Paphos Castle is located at the western end of the port of Paphos and dates to the mid-13th century. The castle's original structure was built after the earthquake of 1222 destroyed Saranta Kolones, an earlier fortress about 600 m north-east.

== History ==
After the nearby Saranta Kolones fortress was destroyed in the earthquake of 1222. Paphos Castle was built and expanded by the Lusignans in the 13th century. They also built the so-called Genoese Towers. It is a castle consisting of a complex of two towers, the ruins of which are 80 m east of the castle, right at the entrance of the port and served as its best defense. Although these towers were considered subservient to the larger castle they had no contact with each other and were probably a separate castle. They got their name because of their importance in the battle against the Genoese in 1373, where they played an important role in the defense of the city port, as the Genoese were mainly a naval force. They were also important in the battle against the Mamluk Sultanate in 1426, where they suffered severe damage.

The Genoese occupied the castle in 1373. During their occupation, they raised the castle's walls and altered the moat. After making these fortifications, the Genoese were able to repel the Cypriots when the Cypriots attacked with siege towers. Genoese rule formally ended in October of 1374, when a treaty was signed in Nicosia returning Cyprus, with the exception of Famagusta, to the Cypriots. The castle was one of the few not covered by the Mamluks in 1426, under the guidance of its guardsman, Sforza, who was a fierce Spanish mercenary. The Venetians then occupied Paphos Castle after annexing Cyprus in 1489. The German traveller Dietrich von Schachten, who visited Cyprus in 1491, claimed that an earthquake earlier that year had destroyed the eastern tower of the castle. The western tower was then destroyed by the Venetians in 1570, just before the Ottomans invaded Cyprus, to prevent the Ottomans from making use of the castle. In 1592, the Ottomans reconstructed the western tower. This reconstruction is referenced in an inscription on a marble slab above the castle's entrance.
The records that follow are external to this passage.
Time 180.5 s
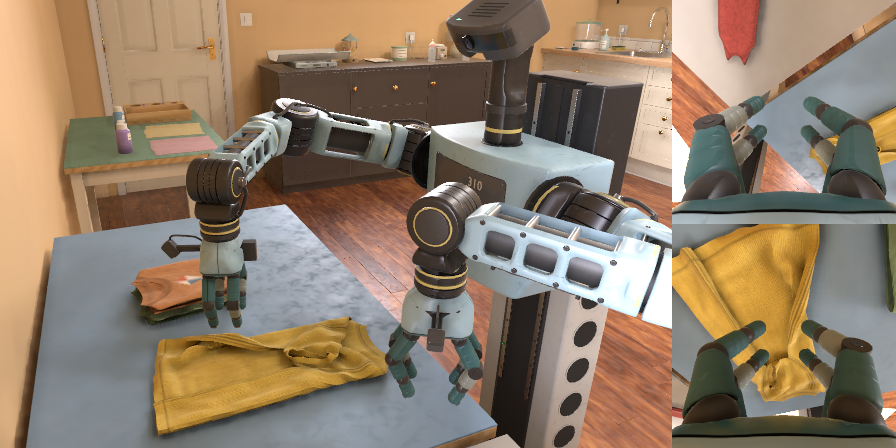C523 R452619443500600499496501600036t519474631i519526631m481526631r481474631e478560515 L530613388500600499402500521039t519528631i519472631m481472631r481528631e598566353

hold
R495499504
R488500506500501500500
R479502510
During Ottoman-rule the castle had a guard of 100 men and 12 cannons which left with the arrival of the British in 1878.

== Architecture ==
The main part of the castle consists of a large rectangular tower (40 × 20 m) with a closed courtyard in the middle. The ground floor consists of a central hall with small rooms and large rooms on each of its two sides, which were used as prisons and barracks during Ottoman-rule. On the roof there is a small square Tower (15 × 10 m) with three large rooms, where the guard of the castle lived. At the same level around the perimeter there are 12 ramparts on the roof, which could hold a corresponding number of cannons during Ottoman-rule.

In 1878, with the arrival of the British, the castle ceased to be used for military purposes and became a salt depot. In 1935, the Department of Antiquities was founded and Paphos Castle was designated an ancient monument, putting it in the department's care. In 1938–1339 various cracks in the walls and breakwater were repaired. The castle was devastated by the earthquake of 1953 and repairs were completed in 1969. It was also hit by the Turkish air and naval forces on July 21, 1974, during the bombing of the port of Paphos, but suffered no serious damage. Most recently, the castle serves as the setting for the annual Paphos Outdoor Cultural Festival in September. Several archeological excavations have been carried out.

== Tourism ==

Currently, the castle is used as a tourist attraction and occasionally has thematic exhibitions.